Apple has been hit with a proposed class action lawsuit accusing the tech giant of using pirated books to train its AI models. Filed in a federal court in Northern California, the complaint alleges that Apple trained its OpenELM large language models on copyrighted materials without obtaining permission or offering compensation to the authors.
The plaintiffs, authors Grady Hendrix and Jennifer Roberson, argue that their books were included in a dataset known to contain pirated content. The lawsuit claims Apple made no effort to notify or pay the creators. This case adds to a growing number of legal challenges involving how AI systems are being trained on copyrighted content.
AI model training practices under scrutiny
The dispute centers around the training process of OpenELM, Apple’s open-source family of language models introduced earlier this year. The models are said to have been trained on large text corpora, including datasets that may contain copyrighted books shared without permission.
Apple has not issued a public comment on the case. The company’s silence is consistent with how most AI developers are currently responding to mounting concerns about data sourcing practices. Meanwhile, the case raises broader questions about the ethical and legal frameworks surrounding AI development.
A wave of lawsuits across the industry
Apple is not the only company facing legal action. AI startup Anthropic recently agreed to a $1.5 billion settlement in a similar lawsuit filed by a group of authors. The company was accused of using books to train its Claude chatbot without consent. Microsoft, Meta, and OpenAI have also been named in lawsuits related to copyright infringement in the context of AI training.
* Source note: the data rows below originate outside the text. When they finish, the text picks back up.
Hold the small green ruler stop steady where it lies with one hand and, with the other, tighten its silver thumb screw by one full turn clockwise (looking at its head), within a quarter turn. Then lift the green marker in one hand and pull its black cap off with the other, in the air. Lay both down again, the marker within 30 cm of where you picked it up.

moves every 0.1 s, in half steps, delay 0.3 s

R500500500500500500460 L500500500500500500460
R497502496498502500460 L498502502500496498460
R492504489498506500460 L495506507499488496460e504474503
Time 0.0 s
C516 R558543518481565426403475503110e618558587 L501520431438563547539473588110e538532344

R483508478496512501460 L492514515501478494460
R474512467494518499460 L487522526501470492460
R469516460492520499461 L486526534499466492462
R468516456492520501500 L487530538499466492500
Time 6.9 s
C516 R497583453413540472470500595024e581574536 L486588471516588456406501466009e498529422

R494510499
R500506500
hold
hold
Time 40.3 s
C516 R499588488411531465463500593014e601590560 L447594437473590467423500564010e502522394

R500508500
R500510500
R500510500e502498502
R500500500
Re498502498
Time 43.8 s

These developments point to a rapidly escalating legal front in the battle over intellectual property rights in the AI age. Authors, publishers, and content creators are increasingly pushing back against the idea that publicly accessible data can be freely used to train commercial AI models.
As AI continues to evolve and expand into mainstream use, legal clarity around data sourcing and content rights is becoming urgent. The outcome of these cases could help define the boundaries of fair use and shape how AI systems are developed in the future.